President Obama is insistent that taxes must go up to close the deficit. He says it’s just common sense that taxes must go up, because the math says so. But if he gets his way, the numbers won’t add up the way he says they will.
President Obama wants to raise taxes on “the rich.” But the Treasury will never collect the revenue he says will come from such hikes, because the rich will change their behavior to escape the punitive levies.
Case in point from Britain, where Parliament recently implemented a 50 percent tax rate on the rich:
The Treasury received £10.35 billion in income tax payments from those paying by self-assessment last month, a drop of £509 million compared with January 2011. Most other taxes produced higher revenues over the same period. Senior sources said that the first official figures indicated that there had been “manoeuvring” by well-off Britons to avoid the new higher rate. The figures will add to pressure on the Coalition to drop the levy amid fears it is forcing entrepreneurs to relocate abroad.
This should be no surprise. When governments raise taxes on the rich, the rich change their behavior to avoid the higher taxes. Liberals understand this phenomenon when they raise taxes on cigarettes to discourage smoking, but they never seem to apply the same principle to income. If you tax income more heavily, you’ll end up with less income to tax, just like if you raise taxes on cigarettes, smokers purchase fewer packs.
When tax rates on the rich go up, the rich can respond in a number of ways:
- Work less. They can work less, thereby earning less income to tax. This makes sense for high earners when their rate hits or exceeds 50 percent. Who wants to work when you take home half or less of the additional money you earn?

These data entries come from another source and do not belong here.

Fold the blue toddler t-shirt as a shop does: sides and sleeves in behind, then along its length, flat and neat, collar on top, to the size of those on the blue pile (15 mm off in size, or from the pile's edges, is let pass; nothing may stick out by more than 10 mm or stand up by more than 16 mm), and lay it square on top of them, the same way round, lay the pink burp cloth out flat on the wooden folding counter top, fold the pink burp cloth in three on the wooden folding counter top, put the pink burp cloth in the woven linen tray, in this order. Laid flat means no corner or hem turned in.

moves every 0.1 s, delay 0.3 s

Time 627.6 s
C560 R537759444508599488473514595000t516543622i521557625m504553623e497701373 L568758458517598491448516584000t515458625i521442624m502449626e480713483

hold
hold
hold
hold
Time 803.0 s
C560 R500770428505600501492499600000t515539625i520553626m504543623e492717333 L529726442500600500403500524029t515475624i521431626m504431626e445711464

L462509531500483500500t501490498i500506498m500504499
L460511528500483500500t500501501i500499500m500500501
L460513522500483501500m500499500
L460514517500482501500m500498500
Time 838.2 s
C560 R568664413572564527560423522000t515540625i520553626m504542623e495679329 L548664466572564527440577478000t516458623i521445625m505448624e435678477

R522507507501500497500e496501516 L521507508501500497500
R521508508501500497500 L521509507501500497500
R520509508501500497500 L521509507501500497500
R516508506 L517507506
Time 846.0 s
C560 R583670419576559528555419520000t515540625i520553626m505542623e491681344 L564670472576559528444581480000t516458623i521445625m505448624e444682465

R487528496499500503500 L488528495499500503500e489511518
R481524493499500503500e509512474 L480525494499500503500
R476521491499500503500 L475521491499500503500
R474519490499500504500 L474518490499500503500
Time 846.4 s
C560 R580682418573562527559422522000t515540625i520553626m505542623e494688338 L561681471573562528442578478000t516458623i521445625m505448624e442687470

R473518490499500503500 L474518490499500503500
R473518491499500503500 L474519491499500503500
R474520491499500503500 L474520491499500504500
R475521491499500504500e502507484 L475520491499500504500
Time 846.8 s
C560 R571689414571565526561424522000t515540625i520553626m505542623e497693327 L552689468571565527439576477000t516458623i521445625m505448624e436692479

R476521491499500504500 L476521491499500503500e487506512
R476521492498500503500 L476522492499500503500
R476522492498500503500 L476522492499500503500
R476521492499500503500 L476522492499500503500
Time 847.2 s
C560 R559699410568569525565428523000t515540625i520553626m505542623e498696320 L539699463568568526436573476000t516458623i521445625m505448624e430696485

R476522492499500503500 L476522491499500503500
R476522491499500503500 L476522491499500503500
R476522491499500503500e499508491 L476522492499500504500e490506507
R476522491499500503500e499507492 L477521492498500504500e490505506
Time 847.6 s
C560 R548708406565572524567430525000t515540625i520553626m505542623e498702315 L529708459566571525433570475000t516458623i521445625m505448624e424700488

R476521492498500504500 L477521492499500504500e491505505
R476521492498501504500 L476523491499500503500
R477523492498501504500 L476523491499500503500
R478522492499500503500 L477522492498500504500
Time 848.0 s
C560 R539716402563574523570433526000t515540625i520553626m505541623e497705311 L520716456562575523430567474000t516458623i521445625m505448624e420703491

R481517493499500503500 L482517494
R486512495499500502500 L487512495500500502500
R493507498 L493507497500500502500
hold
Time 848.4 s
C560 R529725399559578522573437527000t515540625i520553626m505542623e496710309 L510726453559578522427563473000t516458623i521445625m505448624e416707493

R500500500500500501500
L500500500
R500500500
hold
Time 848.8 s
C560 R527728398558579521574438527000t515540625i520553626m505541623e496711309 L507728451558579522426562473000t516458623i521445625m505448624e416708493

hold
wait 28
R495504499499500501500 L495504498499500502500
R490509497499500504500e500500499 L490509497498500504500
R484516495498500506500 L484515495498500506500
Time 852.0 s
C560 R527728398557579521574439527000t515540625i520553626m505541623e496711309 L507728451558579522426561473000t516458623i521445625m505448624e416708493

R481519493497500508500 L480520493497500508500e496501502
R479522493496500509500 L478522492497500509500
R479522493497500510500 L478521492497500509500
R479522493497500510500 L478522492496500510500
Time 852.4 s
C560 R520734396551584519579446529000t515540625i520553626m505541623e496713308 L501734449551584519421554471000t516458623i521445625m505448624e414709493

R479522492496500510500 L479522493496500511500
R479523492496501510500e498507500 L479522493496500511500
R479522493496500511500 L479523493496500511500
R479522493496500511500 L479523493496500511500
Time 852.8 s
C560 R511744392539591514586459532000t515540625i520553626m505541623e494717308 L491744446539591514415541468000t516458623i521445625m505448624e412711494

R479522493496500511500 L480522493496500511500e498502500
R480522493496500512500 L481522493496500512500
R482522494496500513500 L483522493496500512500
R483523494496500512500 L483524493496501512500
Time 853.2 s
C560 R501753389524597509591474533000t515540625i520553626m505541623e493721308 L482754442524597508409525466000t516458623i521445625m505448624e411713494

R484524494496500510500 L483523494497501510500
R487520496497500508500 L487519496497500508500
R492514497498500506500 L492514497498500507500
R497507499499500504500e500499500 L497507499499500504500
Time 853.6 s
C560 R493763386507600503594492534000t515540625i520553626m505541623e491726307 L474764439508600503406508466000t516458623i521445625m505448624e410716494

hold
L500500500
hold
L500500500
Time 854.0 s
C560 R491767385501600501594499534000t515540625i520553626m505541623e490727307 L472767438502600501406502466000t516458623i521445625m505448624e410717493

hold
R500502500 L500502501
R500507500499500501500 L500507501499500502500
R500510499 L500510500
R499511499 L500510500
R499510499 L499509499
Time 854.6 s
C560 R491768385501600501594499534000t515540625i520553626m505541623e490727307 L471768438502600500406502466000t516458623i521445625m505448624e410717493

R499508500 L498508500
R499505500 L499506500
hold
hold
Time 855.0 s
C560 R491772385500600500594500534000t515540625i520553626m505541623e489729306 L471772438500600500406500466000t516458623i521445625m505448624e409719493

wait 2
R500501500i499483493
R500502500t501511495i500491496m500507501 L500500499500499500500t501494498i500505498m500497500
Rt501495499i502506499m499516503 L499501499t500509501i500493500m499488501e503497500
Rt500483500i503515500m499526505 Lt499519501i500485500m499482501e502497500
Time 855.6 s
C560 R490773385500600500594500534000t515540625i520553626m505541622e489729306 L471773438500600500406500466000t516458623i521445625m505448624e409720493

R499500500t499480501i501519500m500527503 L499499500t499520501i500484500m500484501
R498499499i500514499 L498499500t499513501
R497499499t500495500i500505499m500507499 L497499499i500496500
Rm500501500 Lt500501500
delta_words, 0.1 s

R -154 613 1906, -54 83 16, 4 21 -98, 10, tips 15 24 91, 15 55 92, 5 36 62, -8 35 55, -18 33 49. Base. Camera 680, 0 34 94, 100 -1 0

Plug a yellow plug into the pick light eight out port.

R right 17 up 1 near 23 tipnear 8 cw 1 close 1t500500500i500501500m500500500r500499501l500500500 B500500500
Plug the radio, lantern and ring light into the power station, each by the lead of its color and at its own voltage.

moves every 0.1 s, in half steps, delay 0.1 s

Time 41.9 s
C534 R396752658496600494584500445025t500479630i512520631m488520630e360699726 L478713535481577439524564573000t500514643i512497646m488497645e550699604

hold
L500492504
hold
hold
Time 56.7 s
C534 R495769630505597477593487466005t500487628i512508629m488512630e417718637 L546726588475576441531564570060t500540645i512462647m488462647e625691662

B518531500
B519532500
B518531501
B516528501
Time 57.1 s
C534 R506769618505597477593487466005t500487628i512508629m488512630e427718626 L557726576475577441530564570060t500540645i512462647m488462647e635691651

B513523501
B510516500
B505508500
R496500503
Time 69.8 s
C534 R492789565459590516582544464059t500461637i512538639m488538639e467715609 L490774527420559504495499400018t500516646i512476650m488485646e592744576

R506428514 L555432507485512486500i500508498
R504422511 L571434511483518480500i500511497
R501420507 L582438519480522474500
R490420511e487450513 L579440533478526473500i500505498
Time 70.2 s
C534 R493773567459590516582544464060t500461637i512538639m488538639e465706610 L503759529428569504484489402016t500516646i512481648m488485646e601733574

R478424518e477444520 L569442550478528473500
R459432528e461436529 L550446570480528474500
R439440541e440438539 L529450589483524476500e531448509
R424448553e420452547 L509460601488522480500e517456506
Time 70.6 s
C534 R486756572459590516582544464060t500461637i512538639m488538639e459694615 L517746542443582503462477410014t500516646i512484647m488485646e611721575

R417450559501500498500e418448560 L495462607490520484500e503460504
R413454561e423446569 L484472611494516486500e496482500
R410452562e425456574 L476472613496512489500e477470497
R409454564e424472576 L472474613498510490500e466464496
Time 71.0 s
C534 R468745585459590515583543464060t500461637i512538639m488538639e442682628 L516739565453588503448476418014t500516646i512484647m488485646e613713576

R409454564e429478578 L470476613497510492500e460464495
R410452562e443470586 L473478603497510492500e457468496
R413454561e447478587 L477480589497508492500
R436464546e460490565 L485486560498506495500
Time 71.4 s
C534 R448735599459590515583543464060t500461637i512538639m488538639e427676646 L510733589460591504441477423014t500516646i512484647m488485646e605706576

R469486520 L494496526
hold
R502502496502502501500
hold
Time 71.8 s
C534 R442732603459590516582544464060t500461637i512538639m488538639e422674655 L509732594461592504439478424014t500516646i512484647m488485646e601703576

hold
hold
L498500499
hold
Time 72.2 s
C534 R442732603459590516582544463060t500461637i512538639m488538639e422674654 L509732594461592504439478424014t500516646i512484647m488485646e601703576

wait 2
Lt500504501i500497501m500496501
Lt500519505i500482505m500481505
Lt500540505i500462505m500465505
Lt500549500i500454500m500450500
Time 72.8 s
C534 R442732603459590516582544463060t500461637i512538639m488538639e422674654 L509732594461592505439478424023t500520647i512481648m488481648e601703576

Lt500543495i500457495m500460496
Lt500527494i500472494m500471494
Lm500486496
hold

- Earn differently. They can also change the composition of their income. In the U.S., capital gains and dividends are properly taxed at a lower rate than wage and salary income (ideally, they wouldn’t be taxed at all). Since the rich are often business owners, they can shift their compensation from wages and salaries to these less-taxed forms. They can also take compensation in forms that are excluded from taxation, like more comprehensive health insurance plans.
- Seek shelter. Lastly, when the IRS comes calling for more, the rich can pay high-priced lawyers and accountants to scrounge the tax code for every last deduction, credit, and exemption to minimize their tax liability. This diverts resources that could’ve gone into creating jobs in other areas of the economy.
Taxing the rich more heavily distracts from the real cause of our debt and deficit woes: entitlements like Social Security and Medicare driving overspending. Washington has an overspending problem, not an under-taxing one. It would be better for Congress and the President to focus on the true cause of the problem than to waste time on counterproductive tax hikes that would never raise the expected revenue and would slow the already stagnant economy to boot.